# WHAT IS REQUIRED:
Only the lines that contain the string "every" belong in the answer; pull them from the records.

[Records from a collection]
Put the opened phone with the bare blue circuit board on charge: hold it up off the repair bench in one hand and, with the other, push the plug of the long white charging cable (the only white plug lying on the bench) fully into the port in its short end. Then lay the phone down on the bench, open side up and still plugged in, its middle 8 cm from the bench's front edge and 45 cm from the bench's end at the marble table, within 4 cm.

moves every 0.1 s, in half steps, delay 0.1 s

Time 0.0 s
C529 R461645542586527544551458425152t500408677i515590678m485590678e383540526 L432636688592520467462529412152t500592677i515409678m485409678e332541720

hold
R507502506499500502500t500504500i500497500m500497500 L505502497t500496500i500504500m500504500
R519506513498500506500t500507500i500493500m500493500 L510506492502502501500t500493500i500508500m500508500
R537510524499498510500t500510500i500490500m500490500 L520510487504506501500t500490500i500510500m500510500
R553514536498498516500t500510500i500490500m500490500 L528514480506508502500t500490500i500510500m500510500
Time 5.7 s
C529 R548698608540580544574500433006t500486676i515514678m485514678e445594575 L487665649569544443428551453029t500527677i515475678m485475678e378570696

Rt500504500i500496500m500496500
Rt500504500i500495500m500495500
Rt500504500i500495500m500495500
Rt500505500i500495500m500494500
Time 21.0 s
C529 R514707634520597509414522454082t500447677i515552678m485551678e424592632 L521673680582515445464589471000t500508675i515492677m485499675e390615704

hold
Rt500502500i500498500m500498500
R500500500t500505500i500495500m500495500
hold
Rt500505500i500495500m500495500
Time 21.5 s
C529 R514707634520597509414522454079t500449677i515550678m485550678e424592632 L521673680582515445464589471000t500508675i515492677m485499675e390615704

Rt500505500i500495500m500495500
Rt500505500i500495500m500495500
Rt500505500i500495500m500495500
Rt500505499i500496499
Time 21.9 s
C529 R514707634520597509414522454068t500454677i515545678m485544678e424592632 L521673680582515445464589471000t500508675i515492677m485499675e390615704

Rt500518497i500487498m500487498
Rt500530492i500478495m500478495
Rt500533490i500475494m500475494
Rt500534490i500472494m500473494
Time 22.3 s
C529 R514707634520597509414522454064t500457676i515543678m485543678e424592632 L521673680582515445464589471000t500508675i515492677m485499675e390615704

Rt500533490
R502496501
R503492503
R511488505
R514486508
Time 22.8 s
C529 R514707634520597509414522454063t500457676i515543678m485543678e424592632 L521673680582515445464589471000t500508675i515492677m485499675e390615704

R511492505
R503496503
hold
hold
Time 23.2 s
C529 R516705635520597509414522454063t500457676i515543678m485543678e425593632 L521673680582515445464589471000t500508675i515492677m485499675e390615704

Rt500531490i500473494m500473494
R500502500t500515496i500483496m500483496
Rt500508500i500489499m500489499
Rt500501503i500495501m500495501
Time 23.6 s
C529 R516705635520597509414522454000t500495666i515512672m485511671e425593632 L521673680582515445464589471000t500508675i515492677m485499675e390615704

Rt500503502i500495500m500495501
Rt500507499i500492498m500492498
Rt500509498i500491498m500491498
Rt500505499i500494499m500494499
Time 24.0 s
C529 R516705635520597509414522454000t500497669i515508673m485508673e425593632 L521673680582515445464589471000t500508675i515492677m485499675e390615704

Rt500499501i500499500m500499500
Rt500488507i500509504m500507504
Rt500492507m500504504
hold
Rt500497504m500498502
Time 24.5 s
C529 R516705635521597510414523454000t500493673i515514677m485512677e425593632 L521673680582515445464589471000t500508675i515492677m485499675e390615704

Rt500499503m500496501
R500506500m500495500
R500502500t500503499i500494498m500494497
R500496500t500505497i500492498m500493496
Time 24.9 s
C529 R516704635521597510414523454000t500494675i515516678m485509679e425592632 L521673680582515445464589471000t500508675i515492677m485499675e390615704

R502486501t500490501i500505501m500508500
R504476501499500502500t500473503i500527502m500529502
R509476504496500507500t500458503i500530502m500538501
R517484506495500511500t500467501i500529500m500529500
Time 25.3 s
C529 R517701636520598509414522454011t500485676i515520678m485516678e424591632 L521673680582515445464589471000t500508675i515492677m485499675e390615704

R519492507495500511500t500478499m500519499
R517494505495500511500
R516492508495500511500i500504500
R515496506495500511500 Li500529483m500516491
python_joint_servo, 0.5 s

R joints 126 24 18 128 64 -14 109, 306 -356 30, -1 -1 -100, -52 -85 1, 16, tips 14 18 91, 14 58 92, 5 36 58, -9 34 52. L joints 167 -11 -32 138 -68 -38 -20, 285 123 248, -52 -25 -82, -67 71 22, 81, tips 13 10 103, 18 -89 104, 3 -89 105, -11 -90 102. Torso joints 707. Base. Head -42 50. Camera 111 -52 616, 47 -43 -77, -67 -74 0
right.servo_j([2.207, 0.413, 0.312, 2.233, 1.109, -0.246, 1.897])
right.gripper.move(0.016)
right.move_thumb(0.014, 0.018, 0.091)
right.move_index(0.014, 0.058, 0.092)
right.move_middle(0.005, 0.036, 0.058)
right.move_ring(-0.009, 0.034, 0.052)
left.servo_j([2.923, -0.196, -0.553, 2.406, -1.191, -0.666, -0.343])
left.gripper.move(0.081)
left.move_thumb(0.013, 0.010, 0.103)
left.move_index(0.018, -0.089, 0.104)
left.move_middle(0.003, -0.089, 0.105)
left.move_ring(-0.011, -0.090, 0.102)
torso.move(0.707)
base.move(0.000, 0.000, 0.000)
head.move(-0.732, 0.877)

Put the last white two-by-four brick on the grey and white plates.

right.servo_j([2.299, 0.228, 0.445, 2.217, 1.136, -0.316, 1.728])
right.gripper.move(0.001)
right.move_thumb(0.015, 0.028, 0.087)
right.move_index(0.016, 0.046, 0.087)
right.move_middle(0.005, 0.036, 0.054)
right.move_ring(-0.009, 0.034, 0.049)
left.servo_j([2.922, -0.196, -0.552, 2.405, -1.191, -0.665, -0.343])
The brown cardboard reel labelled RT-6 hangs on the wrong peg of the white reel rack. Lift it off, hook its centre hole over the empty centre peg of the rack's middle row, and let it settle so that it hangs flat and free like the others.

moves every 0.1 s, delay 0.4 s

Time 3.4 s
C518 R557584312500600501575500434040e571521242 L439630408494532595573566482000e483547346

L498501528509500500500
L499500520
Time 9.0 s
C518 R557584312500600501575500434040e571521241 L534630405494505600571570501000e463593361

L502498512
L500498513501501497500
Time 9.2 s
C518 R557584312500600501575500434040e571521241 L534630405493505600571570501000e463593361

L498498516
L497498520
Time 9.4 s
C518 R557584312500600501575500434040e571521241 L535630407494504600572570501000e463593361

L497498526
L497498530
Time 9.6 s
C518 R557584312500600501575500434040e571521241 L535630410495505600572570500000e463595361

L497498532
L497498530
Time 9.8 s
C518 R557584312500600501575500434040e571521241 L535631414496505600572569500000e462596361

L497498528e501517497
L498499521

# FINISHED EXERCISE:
moves every 0.1 s, in half steps, delay 0.1 s
moves every 0.1 s, delay 0.4 s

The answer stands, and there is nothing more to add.